Political theorist George Nash writes: “It is easy for conservatives to overlook and undervalue one of their most impressive achievements… the creation of a veritable conservative counterculture, a burgeoning infrastructure of alternative media, foundations, research centers, think tanks, publishing houses, law firms, homeschooling networks, and more.” Although the conservative counterculture is still strong, Nash also recognizes that it has grown from a mixed bag of libertarians, evangelicals, neoconservatives, anti-communists, and traditionalists, all of whom claim shares without much compromise.
After the November rout, Republicans don’t lack for motivation to consolidate their message. But as the Weekly Standard’s Matthew Continetti suggests, they’re in danger of learning the wrong lessons from their ousting. Returning to conservative roots shouldn’t trigger the tired mantras—No more spending! No more big government!—that some will predictably offer as panacea for the past few years. The better direction will approach problems with policy solutions unified by a fresh and realistic message. The Department of Education isn’t going away, but our schools thrive with more local and less federal input. The energy crisis won’t abate with more foreign oil, but competitive innovation will be far more effective than just pork tinted green. Republicans have been most successful—led by Reagan, Gingrich, and even an early Bush—when they have proffered a brand of intelligent, efficient governance. That is the heart of the conservative connection to voters.

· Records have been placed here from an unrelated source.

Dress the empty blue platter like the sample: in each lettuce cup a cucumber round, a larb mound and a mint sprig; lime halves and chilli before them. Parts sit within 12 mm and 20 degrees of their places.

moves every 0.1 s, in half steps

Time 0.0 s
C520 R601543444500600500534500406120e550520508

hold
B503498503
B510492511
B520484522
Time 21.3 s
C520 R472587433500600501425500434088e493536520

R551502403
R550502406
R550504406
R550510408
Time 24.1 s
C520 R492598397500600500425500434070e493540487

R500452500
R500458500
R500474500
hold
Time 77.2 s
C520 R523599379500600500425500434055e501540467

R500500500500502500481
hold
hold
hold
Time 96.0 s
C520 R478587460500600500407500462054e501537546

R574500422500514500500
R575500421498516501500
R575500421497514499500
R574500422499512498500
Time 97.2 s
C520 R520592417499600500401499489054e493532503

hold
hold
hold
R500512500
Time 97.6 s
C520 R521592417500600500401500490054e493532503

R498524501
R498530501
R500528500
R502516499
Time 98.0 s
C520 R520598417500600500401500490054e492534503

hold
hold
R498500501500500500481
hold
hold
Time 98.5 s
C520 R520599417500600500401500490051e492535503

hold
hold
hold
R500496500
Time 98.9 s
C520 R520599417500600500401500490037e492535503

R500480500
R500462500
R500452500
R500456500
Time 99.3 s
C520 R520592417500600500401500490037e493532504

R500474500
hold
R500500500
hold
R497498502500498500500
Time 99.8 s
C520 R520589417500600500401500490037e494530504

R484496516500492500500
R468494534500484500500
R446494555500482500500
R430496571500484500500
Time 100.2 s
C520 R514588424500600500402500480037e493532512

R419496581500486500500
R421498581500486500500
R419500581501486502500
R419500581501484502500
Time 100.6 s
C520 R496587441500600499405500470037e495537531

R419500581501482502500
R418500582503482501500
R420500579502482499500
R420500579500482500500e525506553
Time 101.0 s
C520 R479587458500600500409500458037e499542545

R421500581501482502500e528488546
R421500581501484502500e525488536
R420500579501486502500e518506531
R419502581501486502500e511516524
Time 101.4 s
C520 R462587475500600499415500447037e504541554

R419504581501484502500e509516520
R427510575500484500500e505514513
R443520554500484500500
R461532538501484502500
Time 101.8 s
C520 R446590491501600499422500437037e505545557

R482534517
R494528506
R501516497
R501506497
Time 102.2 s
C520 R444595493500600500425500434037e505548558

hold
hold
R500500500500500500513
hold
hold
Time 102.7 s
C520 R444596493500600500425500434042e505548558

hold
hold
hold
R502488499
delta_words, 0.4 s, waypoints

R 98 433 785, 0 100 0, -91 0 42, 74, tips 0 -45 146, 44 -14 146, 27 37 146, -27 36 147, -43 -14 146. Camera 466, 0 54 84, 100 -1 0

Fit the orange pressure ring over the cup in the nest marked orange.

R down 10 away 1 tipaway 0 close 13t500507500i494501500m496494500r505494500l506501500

Fortunately for the G.O.P., this theme fits well with political “netroots” found in both the physical and digital community. Some will wonder whether a conservative understanding of government even has an existence in the Obama era, where interventionist attempts to “make government work” are seen as the only way forward. But conservatism’s focus on institutional preservation defines the state differently and for the individualist, more effectively. Liberalism endows higher decision-makers with the power to interpret the “general welfare,” a shiny idea with practical difficulties and constitutionally alarming results. Conservatism values the United States’ original multi-strata approach, a layered mix of local, state, and federal oversight to encourage more efficient and participatory governance. These institutions bring community together, give structure to the progress of society, and ultimately provide outlets for erudite political participation. They also go hand-in-hand with a mobilized citizenry passionate about taking politics into their own hands—an irony apparently lost on the army of Democratic recruits championing government’s capabilities.
The G.O.P. need not move mountains to “bring the message home.” The grassroots network is already in place via local and regional priorities. Far from Sarah Palin’s horrifically stereotypic “Joe Six-Packs,” the truth remains that the average citizen identifies first with local issues. The concerns of the Nebraska farmer are not the same as the needs of the New York schoolteacher. As the federal government looks to expand in size under the Democratic rule, Republicans can use a built-in base of volunteers and donors looking to be met with specific solutions rather than blanket promises.
The abstract ideas that energize conservatives are often big-picture concepts resistant to sympathetic storytelling. But those same concepts fit well in the new netroots culture, and they can and should translate into substantive policy ideas. Sure, herald bipartisanship. Yes, decry Obama’s sweeping movements on social policy as they emerge. But ultimately, articulate an attractive alternative. Give us something that’s worth knocking down a few doors.